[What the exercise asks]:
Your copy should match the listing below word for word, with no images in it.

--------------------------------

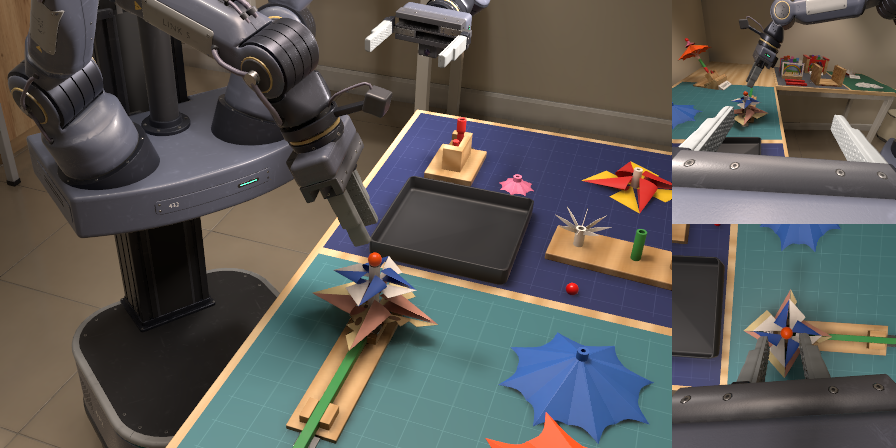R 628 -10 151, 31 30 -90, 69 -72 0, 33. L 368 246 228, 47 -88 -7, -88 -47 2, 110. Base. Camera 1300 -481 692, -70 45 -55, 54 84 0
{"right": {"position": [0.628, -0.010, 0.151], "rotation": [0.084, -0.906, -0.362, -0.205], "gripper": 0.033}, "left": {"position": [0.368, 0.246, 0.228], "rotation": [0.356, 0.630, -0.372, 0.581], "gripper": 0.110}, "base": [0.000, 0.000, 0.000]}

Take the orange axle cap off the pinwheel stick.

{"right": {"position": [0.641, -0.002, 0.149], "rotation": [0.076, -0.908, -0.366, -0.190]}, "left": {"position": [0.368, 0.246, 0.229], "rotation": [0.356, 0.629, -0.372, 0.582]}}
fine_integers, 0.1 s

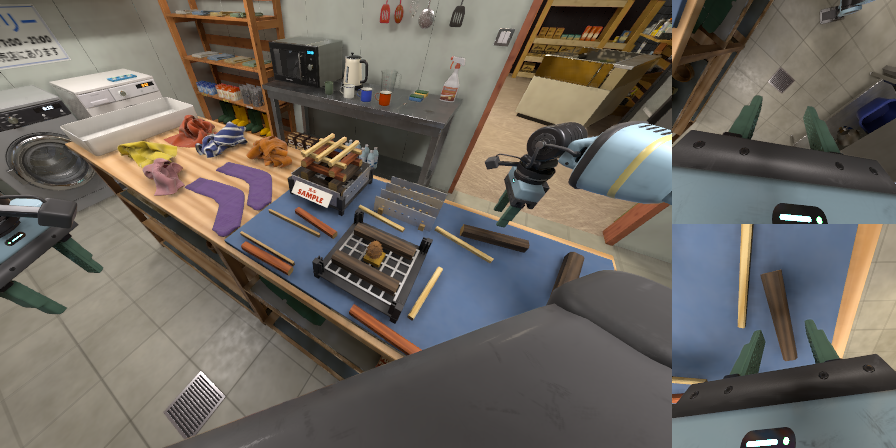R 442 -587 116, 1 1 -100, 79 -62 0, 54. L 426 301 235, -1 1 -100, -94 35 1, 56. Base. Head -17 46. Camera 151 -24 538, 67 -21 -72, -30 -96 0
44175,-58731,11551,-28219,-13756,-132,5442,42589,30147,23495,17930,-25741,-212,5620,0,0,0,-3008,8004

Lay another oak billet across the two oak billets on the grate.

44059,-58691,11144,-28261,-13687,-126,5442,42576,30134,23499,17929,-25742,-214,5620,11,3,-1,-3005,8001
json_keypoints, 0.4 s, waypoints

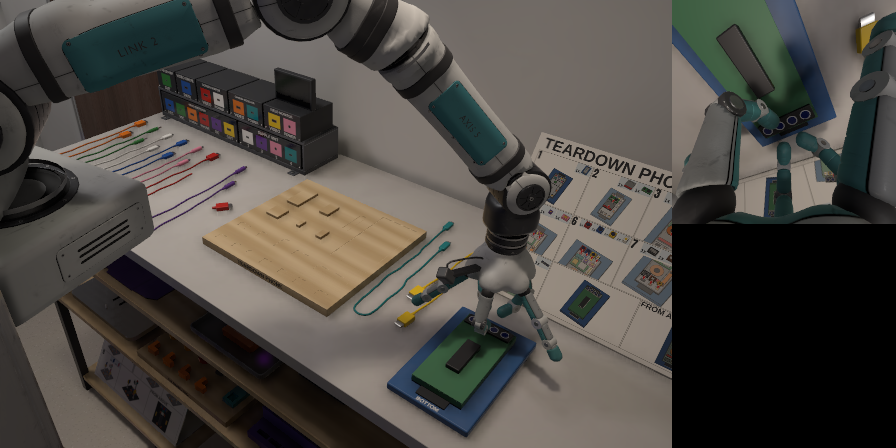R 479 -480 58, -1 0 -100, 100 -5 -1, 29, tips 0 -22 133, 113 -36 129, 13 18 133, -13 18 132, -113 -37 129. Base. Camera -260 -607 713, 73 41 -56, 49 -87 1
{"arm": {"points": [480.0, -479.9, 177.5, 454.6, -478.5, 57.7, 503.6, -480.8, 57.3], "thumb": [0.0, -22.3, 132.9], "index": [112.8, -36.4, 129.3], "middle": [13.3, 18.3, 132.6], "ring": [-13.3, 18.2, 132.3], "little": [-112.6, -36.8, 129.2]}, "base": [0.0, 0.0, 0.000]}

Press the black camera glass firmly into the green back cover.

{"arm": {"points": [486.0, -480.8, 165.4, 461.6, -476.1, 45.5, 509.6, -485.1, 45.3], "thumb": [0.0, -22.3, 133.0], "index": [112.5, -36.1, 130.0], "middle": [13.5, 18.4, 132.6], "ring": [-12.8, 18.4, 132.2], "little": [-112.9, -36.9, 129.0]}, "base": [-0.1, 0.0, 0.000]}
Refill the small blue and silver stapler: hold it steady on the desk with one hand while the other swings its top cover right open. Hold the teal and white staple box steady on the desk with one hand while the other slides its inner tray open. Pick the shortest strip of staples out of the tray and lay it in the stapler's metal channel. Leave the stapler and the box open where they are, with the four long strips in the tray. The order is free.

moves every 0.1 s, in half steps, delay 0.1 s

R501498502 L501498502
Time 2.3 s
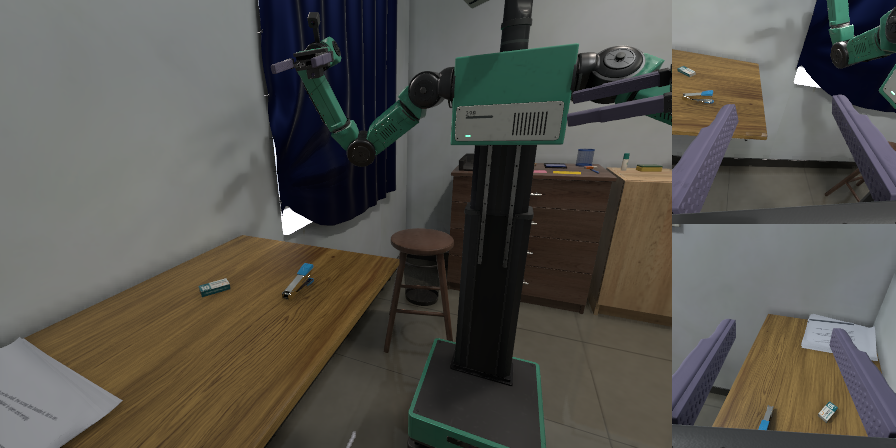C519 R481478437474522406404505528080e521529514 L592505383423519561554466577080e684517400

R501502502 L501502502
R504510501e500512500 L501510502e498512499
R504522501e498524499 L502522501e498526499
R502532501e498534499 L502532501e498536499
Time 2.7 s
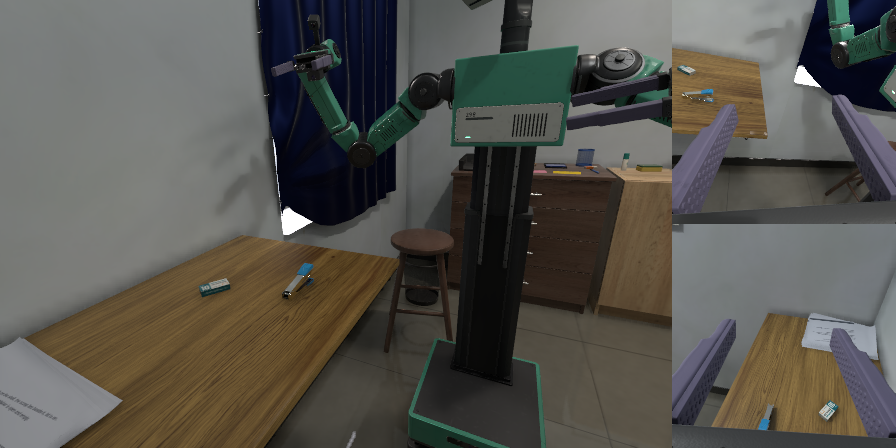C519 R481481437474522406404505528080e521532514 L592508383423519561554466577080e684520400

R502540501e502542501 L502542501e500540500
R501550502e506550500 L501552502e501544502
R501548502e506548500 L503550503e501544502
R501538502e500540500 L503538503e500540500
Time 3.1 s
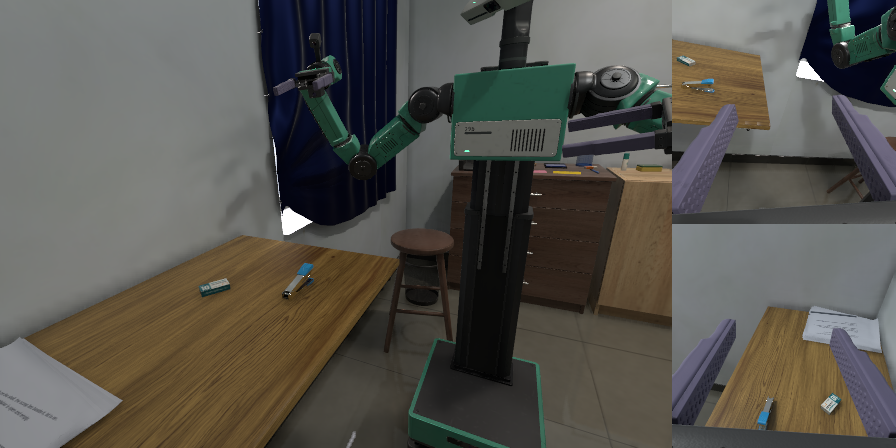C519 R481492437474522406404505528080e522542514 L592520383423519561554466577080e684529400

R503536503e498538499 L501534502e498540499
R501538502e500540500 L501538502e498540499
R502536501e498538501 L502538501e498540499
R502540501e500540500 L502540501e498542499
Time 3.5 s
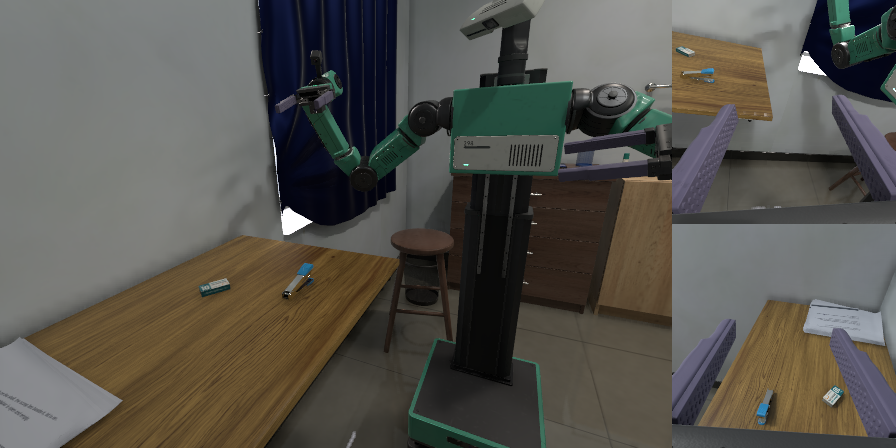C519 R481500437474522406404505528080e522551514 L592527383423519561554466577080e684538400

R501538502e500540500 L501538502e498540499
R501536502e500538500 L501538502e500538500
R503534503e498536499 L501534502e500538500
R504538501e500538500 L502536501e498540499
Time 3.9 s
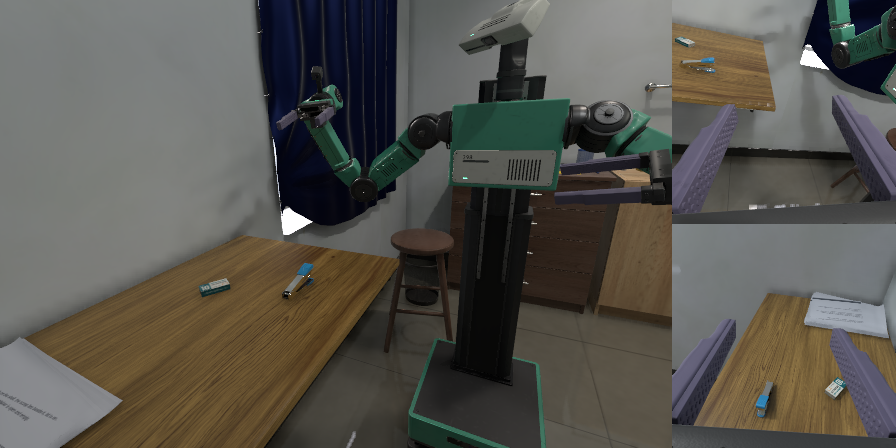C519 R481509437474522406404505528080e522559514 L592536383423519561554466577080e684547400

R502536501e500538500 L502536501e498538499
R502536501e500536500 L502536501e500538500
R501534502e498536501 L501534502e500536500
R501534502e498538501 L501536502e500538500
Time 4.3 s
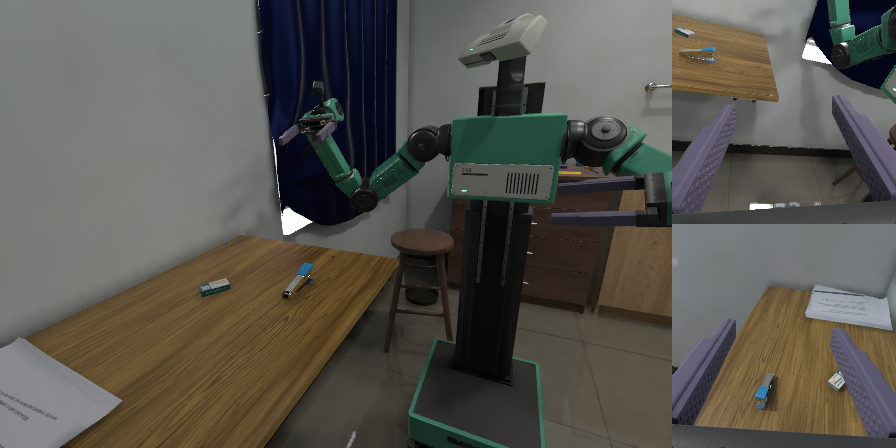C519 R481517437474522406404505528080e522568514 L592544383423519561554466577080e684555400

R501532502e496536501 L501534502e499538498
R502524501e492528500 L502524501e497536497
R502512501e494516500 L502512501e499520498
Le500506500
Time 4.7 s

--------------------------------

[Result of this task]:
R 628 -10 151, 31 30 -90, 69 -72 0, 33. L 368 246 228, 47 -88 -7, -88 -47 2, 110. Base. Camera 1300 -481 692, -70 45 -55, 54 84 0
{"right": {"position": [0.628, -0.010, 0.151], "rotation": [0.084, -0.906, -0.362, -0.205], "gripper": 0.033}, "left": {"position": [0.368, 0.246, 0.228], "rotation": [0.356, 0.630, -0.372, 0.581], "gripper": 0.110}, "base": [0.000, 0.000, 0.000]}

Take the orange axle cap off the pinwheel stick.

{"right": {"position": [0.641, -0.002, 0.149], "rotation": [0.076, -0.908, -0.366, -0.190]}, "left": {"position": [0.368, 0.246, 0.229], "rotation": [0.356, 0.629, -0.372, 0.582]}}
fine_integers, 0.1 s

R 442 -587 116, 1 1 -100, 79 -62 0, 54. L 426 301 235, -1 1 -100, -94 35 1, 56. Base. Head -17 46. Camera 151 -24 538, 67 -21 -72, -30 -96 0
44175,-58731,11551,-28219,-13756,-132,5442,42589,30147,23495,17930,-25741,-212,5620,0,0,0,-3008,8004

Lay another oak billet across the two oak billets on the grate.

44059,-58691,11144,-28261,-13687,-126,5442,42576,30134,23499,17929,-25742,-214,5620,11,3,-1,-3005,8001
json_keypoints, 0.4 s, waypoints

R 479 -480 58, -1 0 -100, 100 -5 -1, 29, tips 0 -22 133, 113 -36 129, 13 18 133, -13 18 132, -113 -37 129. Base. Camera -260 -607 713, 73 41 -56, 49 -87 1
{"arm": {"points": [480.0, -479.9, 177.5, 454.6, -478.5, 57.7, 503.6, -480.8, 57.3], "thumb": [0.0, -22.3, 132.9], "index": [112.8, -36.4, 129.3], "middle": [13.3, 18.3, 132.6], "ring": [-13.3, 18.2, 132.3], "little": [-112.6, -36.8, 129.2]}, "base": [0.0, 0.0, 0.000]}

Press the black camera glass firmly into the green back cover.

{"arm": {"points": [486.0, -480.8, 165.4, 461.6, -476.1, 45.5, 509.6, -485.1, 45.3], "thumb": [0.0, -22.3, 133.0], "index": [112.5, -36.1, 130.0], "middle": [13.5, 18.4, 132.6], "ring": [-12.8, 18.4, 132.2], "little": [-112.9, -36.9, 129.0]}, "base": [-0.1, 0.0, 0.000]}
Refill the small blue and silver stapler: hold it steady on the desk with one hand while the other swings its top cover right open. Hold the teal and white staple box steady on the desk with one hand while the other slides its inner tray open. Pick the shortest strip of staples out of the tray and lay it in the stapler's metal channel. Leave the stapler and the box open where they are, with the four long strips in the tray. The order is free.

moves every 0.1 s, in half steps, delay 0.1 s

R501498502 L501498502
Time 2.3 s
C519 R481478437474522406404505528080e521529514 L592505383423519561554466577080e684517400

R501502502 L501502502
R504510501e500512500 L501510502e498512499
R504522501e498524499 L502522501e498526499
R502532501e498534499 L502532501e498536499
Time 2.7 s
C519 R481481437474522406404505528080e521532514 L592508383423519561554466577080e684520400

R502540501e502542501 L502542501e500540500
R501550502e506550500 L501552502e501544502
R501548502e506548500 L503550503e501544502
R501538502e500540500 L503538503e500540500
Time 3.1 s
C519 R481492437474522406404505528080e522542514 L592520383423519561554466577080e684529400

R503536503e498538499 L501534502e498540499
R501538502e500540500 L501538502e498540499
R502536501e498538501 L502538501e498540499
R502540501e500540500 L502540501e498542499
Time 3.5 s
C519 R481500437474522406404505528080e522551514 L592527383423519561554466577080e684538400

R501538502e500540500 L501538502e498540499
R501536502e500538500 L501538502e500538500
R503534503e498536499 L501534502e500538500
R504538501e500538500 L502536501e498540499
Time 3.9 s
C519 R481509437474522406404505528080e522559514 L592536383423519561554466577080e684547400

R502536501e500538500 L502536501e498538499
R502536501e500536500 L502536501e500538500
R501534502e498536501 L501534502e500536500
R501534502e498538501 L501536502e500538500
Time 4.3 s
C519 R481517437474522406404505528080e522568514 L592544383423519561554466577080e684555400

R501532502e496536501 L501534502e499538498
R502524501e492528500 L502524501e497536497
R502512501e494516500 L502512501e499520498
Le500506500
Time 4.7 s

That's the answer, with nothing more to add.